Now Beacon, Now Sea: A Son's Memoir by Christopher Sorrentino

Author:Christopher Sorrentino [Sorrentino, Christopher]
Language: eng
Format: epub
Tags: Biography & Autobiography, Literary Figures, Family & Relationships, Death; Grief; Bereavement, Personal Memoirs
ISBN: 9781646220434
Google: YMIXEAAAQBAJ
Publisher: Catapult
Published: 2021-09-07T23:35:24.227441+00:00


When would I get a job? Would I enroll in the local JC? Apply to a four-year college? Would I stop moping around? Why couldn’t I just get it together? My parents’ attitude was perhaps understandable. I was an adult living in their house who, from their point of view, refused either to work or to go to school. That the very idea of facing people drove me back under the covers in the morning was something they attributed solely to laziness.

One afternoon they went to the Stanford Shopping Center and when they returned my mother had a gift for me: two neckties. It was a marvelously pointed gift, subtle and unsubtle at the same time. Unsubtly, it announced, “Get off your ass.” But on another level, it said, “You think you need so much to actually function as an adult. You’re telling me that you can’t manage it, that you’re not equipped. But here’s all the equipment you need: men knot them around their necks each morning and are deemed presentable. Shave your face, put one of these on, and see if it doesn’t make the difference. See if it matters at all to anyone how you feel, what you think you’re capable or incapable of coping with, whether you want to cry or hide or wander aimlessly around the grounds of a great institution. This is part of the costume people wear to hide the fact that they’re falling apart inside. That’s what normal people, competent people, do: fall apart inside while taking care of business. Get hit with a skillet, sing.
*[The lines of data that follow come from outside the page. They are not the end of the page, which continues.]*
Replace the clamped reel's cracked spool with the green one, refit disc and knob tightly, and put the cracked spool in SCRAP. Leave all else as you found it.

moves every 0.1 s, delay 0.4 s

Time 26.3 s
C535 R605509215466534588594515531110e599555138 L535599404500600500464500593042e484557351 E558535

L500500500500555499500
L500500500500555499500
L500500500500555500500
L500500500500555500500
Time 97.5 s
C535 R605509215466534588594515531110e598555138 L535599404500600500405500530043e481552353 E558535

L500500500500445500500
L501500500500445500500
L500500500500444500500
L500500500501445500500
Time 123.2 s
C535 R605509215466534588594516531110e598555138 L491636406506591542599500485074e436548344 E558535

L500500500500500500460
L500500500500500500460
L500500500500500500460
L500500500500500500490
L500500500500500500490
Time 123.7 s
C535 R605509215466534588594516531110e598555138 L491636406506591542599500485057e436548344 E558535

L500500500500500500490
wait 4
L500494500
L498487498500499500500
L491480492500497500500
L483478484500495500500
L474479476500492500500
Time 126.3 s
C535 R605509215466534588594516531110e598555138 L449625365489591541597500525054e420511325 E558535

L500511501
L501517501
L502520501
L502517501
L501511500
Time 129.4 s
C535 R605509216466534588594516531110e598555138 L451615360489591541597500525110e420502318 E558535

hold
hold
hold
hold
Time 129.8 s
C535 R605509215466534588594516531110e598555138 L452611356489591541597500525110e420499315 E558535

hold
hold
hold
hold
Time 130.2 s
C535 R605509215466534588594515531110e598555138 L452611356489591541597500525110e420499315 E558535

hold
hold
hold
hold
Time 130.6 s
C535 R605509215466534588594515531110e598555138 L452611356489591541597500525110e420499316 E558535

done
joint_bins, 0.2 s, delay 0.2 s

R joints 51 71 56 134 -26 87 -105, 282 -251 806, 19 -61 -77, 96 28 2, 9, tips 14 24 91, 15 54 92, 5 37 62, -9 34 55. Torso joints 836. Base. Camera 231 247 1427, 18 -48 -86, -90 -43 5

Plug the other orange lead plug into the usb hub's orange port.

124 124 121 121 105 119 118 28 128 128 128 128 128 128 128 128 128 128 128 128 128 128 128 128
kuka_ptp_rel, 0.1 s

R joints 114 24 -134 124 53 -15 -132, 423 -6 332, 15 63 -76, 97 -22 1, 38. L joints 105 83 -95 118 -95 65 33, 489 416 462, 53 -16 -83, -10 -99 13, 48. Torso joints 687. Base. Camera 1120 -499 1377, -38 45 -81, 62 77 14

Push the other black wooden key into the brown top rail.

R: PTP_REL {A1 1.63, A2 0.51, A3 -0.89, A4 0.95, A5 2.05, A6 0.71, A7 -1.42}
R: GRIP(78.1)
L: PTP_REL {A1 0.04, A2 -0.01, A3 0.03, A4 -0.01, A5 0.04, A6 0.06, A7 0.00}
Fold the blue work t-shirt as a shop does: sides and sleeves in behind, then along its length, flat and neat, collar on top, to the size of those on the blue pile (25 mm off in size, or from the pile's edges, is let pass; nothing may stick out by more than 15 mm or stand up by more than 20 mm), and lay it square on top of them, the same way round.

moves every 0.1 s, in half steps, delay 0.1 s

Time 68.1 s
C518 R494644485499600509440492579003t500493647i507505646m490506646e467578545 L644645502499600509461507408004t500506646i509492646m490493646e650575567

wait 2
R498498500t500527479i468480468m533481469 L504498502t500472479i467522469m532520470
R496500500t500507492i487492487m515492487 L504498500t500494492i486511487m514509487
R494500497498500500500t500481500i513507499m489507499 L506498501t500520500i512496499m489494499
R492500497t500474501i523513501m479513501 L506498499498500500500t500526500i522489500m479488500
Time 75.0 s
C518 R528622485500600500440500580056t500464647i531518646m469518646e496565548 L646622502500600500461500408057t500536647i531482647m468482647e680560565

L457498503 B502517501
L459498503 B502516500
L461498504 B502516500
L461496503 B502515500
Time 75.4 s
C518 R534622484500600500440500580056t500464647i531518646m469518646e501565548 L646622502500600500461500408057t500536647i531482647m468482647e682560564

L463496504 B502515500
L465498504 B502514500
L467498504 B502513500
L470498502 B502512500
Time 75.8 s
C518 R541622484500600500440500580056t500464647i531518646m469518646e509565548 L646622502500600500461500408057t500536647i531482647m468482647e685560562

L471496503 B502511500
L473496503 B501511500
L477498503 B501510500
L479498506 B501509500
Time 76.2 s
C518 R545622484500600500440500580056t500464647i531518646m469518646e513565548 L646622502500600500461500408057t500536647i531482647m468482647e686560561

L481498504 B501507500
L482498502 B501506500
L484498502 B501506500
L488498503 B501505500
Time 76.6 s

See all your personal possessions auctioned away, clap. Give away your cat, whistle. Bury your father, dance. Put on the tie or you’ll be like Dianne and Larry, falling apart on the outside, standing in a phone booth on the corner in frigid January weather to make your calls or running an extension cord from the outlet in the hallway outside the apartment to power your TV. You’ll be the one working harder to con your landlord into letting the rent slide for another month than you would to actually earn the money to pay it. People with a whingeing, wheedling, grasping reality. You’re surprised they fucked you? Of course they fucked you. That’s how people like that get by. They fuck other people to make up the difference between their inadequacy and what’s normally required of adult human beings, and then they tell themselves that it’s just what they were owed.”

That was the lesson of the neckties, at least as I understand it now. It was my mother speaking to me loud and clear. In a weird way, it was her at her best. She was actually giving me the lesson of her experience as well as she could. Of course no one wants to be like Dianne and Larry. Larry committed suicide years ago; he was maybe forty. F’s father died young too. Dianne still lives in that apartment, and F lives with her.